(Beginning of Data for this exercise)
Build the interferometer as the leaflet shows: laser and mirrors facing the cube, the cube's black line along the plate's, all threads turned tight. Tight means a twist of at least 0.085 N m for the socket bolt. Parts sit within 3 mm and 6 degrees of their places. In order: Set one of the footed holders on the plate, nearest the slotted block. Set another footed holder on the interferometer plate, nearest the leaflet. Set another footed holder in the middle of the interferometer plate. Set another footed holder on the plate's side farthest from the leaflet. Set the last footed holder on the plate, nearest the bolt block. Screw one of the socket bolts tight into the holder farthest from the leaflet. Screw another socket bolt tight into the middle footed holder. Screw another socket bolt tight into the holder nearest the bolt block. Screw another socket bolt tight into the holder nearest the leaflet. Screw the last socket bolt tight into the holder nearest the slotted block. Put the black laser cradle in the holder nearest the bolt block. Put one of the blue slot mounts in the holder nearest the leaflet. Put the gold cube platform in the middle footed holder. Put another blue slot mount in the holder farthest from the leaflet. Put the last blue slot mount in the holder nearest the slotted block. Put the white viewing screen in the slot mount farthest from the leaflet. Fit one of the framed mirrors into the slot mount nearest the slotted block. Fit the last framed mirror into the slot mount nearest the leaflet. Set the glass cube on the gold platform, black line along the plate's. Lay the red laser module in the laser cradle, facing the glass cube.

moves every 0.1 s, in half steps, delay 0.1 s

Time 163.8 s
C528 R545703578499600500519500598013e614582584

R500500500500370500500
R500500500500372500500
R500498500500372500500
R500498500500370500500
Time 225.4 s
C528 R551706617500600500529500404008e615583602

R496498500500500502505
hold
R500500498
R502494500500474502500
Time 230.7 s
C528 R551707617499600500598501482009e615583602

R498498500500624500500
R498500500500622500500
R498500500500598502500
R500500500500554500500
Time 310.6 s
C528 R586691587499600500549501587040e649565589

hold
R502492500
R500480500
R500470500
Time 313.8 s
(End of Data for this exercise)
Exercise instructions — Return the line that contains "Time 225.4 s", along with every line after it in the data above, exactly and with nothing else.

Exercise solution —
Time 225.4 s
C528 R551706617500600500529500404008e615583602

R496498500500500502505
hold
R500500498
R502494500500474502500
Time 230.7 s
C528 R551707617499600500598501482009e615583602

R498498500500624500500
R498500500500622500500
R498500500500598502500
R500500500500554500500
Time 310.6 s
C528 R586691587499600500549501587040e649565589

hold
R502492500
R500480500
R500470500
Time 313.8 s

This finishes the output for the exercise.